Some mothers are blessed with an excess milk supply. Luckily, it is possible to store your excess milk for future feedings. However, there are some very important guidelines to follow when handling and storing milk, as to not waste this precious liquid gold.
How Should I Store My Breast Milk? Breast milk can be stored in a plastic or glass bottle with a sealable lid, or in a sterile sealable bag. It is recommended to store 4 ounces in a container at a time, but this can vary from mother to mother and baby to baby.
Where Should I Store My Breast Milk? You can store your breast milk in your refrigerator, freezer, or deep freezer. However, it is not recommended to store your milk in the door of your refrigerator as the temperature in this spot fluctuates often due to the refrigerator door being open. This may compromise the lifespan of your milk.

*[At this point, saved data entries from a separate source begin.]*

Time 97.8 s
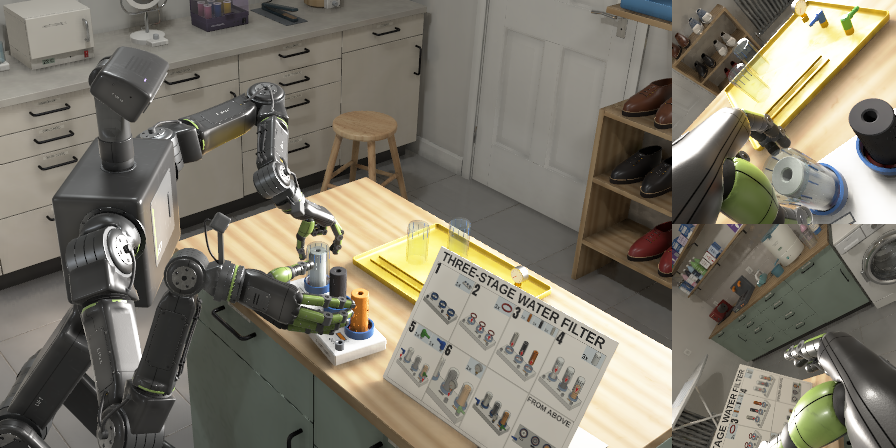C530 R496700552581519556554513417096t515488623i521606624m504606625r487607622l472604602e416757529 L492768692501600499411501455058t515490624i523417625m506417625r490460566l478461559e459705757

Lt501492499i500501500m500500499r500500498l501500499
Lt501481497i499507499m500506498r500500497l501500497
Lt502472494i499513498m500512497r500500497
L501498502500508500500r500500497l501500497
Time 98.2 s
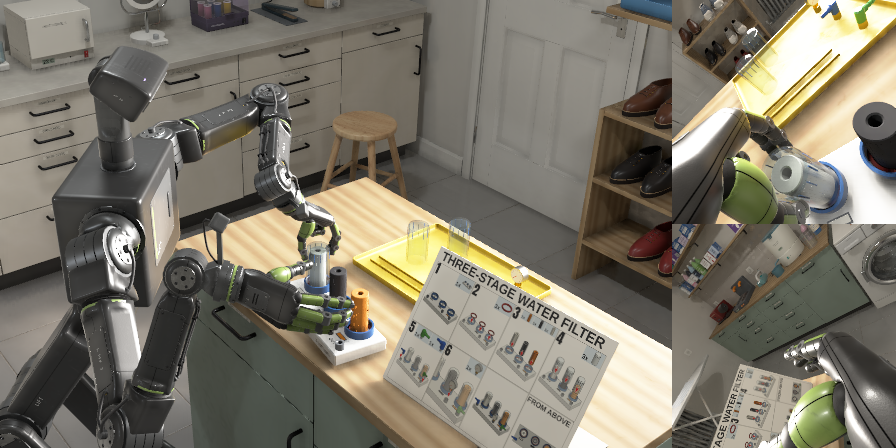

Safely Preparing and Storing Expressed Breast Milk Before Expressing Breast Milk Before expressing milk, it is important to wash your hands to avoid external contamination. Be sure to use clean containers to collect the expressed milk. Try to avoid using ordinary plastic bags such as sandwich bags, as these can easily leak or spill (Centers for Disease Control and Prevention, 2017).
Labeling Expressed Milk Be sure to label the bottle or bag with the date that the milk was expressed and your child’s name if you intend to send the milk with them to daycare. It is important to write the date that the milk was expressed as to ensure that the oldest milk is always used first.
Clean-Up Be sure to clean all breast pump parts after each use. It is important to detach all parts of the pump and thoroughly clean the breast shields, connector pieces, and pump valves (be sure to detach the duck bills/membranes to avoid mold build-up). If you are on the go, there are disinfectant pump wipes available for purchase.
How Long Can I Store My Breast Milk? It is important to cool your expressed breast milk either in a refrigerator or other cooler as soon as possible. If you are not going to use it right away, you can also freeze the milk (Women's Health, 2017). Here are some general breast milk storage guidelines:
Expressed milk can remain at room temperature (less than 77°F) for up to 6 hours.
Expressed milk can remain in cooler bags with ice packs for up to 24 hours.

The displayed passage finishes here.